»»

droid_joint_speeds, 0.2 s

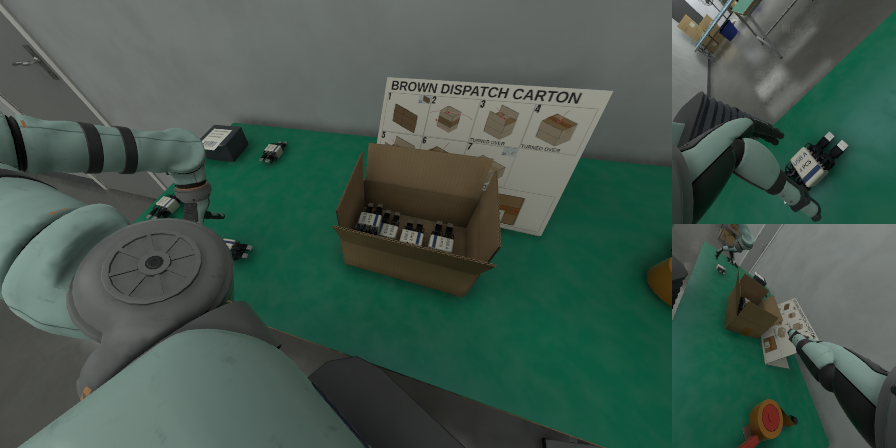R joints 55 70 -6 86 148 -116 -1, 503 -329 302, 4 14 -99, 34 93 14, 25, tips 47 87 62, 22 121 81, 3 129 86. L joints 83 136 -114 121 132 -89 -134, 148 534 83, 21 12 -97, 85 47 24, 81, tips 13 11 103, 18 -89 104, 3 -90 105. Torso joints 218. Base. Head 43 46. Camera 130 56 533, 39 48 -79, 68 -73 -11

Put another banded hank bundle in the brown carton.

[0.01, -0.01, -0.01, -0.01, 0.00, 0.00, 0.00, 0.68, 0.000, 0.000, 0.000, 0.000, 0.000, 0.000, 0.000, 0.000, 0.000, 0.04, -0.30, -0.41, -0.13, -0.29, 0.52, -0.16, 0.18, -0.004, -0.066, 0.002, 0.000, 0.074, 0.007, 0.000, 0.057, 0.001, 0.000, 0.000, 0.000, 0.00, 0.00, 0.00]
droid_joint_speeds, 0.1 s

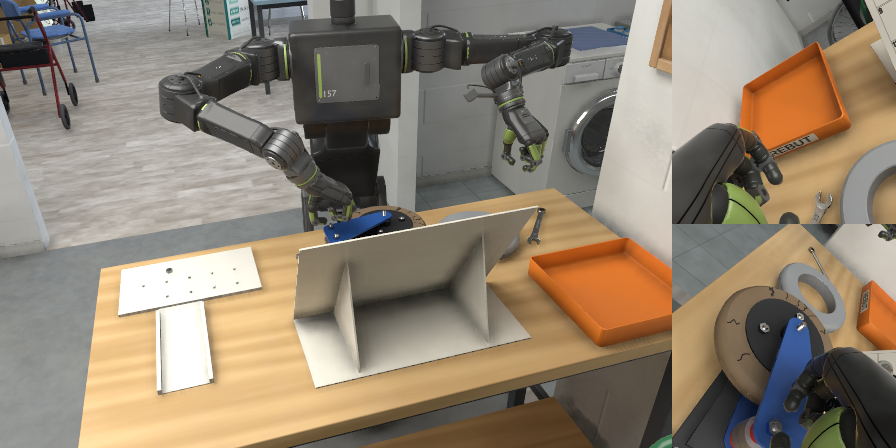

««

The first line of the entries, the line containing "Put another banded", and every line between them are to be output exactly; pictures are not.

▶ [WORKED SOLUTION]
droid_joint_speeds, 0.2 s

R joints 55 70 -6 86 148 -116 -1, 503 -329 302, 4 14 -99, 34 93 14, 25, tips 47 87 62, 22 121 81, 3 129 86. L joints 83 136 -114 121 132 -89 -134, 148 534 83, 21 12 -97, 85 47 24, 81, tips 13 11 103, 18 -89 104, 3 -90 105. Torso joints 218. Base. Head 43 46. Camera 130 56 533, 39 48 -79, 68 -73 -11

Put another banded hank bundle in the brown carton.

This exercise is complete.